Amirsina Torfi et al. [16] used multi-channel feature to evaluate the correlation of audio and visual signals that were mapped into a description space. Here, coupled 3D Convolutional Neural Network was utilized for the mapping procedure. But the scheme had a limitation of poor utilization of image resources.

Iain Matthews et al. [17] used HMM (hidden Markov models) methods to parameterize sequences of lip image for recognition. First, the two methods train the model using contours of outer and inner lips and used principal component analysis of shape for deriving lip reading features. After that, the third method created features from the pixel intensities using nonlinear scale-space. The experimental results demonstrated that this method performed effectively in detecting the objects in the occluded environment. But, the poorer scalability of the system was the major drawback of this approach.

Haodong Li et al. [18] explored two approaches for detecting GAN Generated Images: intrusive and non-intrusive. In intrusive approach GAN architecture was known, the discriminator of the GAN was used to detect the fake images. In the non-intrusive approach, face quality assessment, inception scores, and latent features were investigated. But, the presented approach cannot be appropriate for detecting objects captured in the multi-camera.

Sheng-Yu Wang et al. [19] revealed that the deep fake detection models which were trained on CNN-generated images were able to generalize well on other CNN generation methods. To detect CNN-generated images, an evaluation metric and new dataset (ForenSynths) was created. However, the neural network eventually learned the background, which might produce drift and failure.

Huy H. Nguyen et al. [20] utilized multi-task learning and created a convolutional autoencoder network to concurrently detect altered videos and the altered portions for each image input. Here, an autoencoder was utilized for the detection task, followed by the Y-shaped decoder for segmenting the manipulated regions. The weights learned by classification and segmentation task enhanced the network performance by improving the generalizability of the network on matched seen attacks and unseen attacks. However, the optical flow, pose information, and deep features were not considered in this method.

Mingxing Tan et al. [21] presented a new scaling method called Compound Scaling that uniformly scaled up dimensions of CNN network, such as depth, width and input resolution. The compound’s calling is based on fact that different scaling dimensions were not independent. Thus, 84.3% top-1 accuracy was obtained on ImageNet dataset for object detection. But, the major drawback of the presented approach was the classification dependency on the color of the object, ignoring its shape and texture.

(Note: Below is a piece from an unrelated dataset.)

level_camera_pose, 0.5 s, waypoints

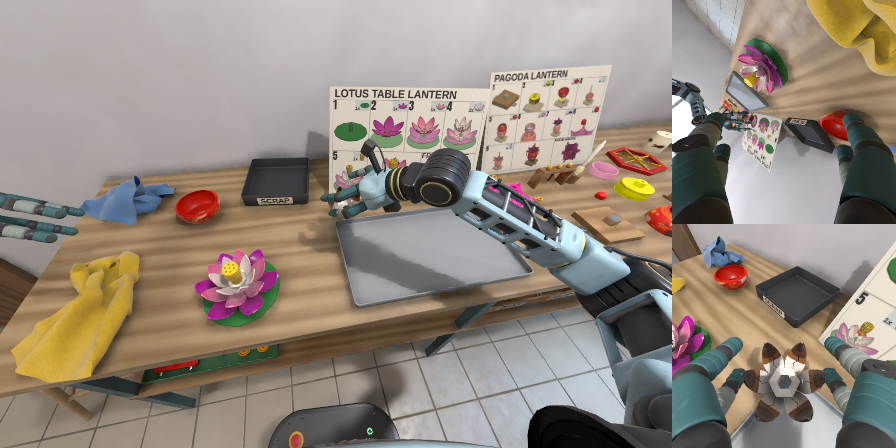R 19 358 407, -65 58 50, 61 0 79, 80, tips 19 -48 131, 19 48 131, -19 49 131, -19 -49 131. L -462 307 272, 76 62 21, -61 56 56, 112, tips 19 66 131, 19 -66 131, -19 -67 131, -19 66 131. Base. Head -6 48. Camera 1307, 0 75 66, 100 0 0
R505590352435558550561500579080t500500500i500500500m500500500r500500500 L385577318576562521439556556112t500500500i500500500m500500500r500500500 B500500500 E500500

The literature gap highlights failure of available systems not utilizing deep neural network to achieve required accuracy [14]. The results of the available systems utilizing deep neural networks are biased towards testing the model on same data distribution. There is need to test the models on variations of datasets to check their generalizability.

3 Materials and methods

Deep Fakes make use of the specific procedure for the effective detection of fake video approaches. Factors resembling solidity changes, and lighting differences besides the temporal discrepancies like lip and eye movements are the main factors to be considered to identify Deep Fake videos. Amongst the various techniques for Deep Fake detection, Convolution Neural Networks (CNN) is the most commonly adopted approach because of its huge capacity and scalability for applications concerning image and video processes. In CNN, features are extracted from the image followed by certain other supervised learning methods for the final classification of Deep Fake to create better and more exact models for Deep Fake Detection. However, these measures failed to provide the finest results for unseen attacks or changes in the domain. To conquer these existing challenges, the work proposed transfer learning in autoencoders and a hybrid CNN with RNN-based approach, which is depicted in Fig. 1.

Figure1
figure 1

Proposed System Architecture

Figure 1 highlights the proposed system architecture diagram. The first stage is pre-processing stage, in which frames are extracted from each input video. From each obtained frame, faces are extracted using an EfficientNet CNN model and saved so that the facial area can be worked upon instead of working on the entire frame. EfficientNet is known for its top-1% accuracy in terms of object detection as well as it is smaller than other CNN architecture. Followed by the pre-processing stage, is the training phase of deep learning models on the saved faces. The trained model can be further used as an inference engine after it reaches its best accuracy.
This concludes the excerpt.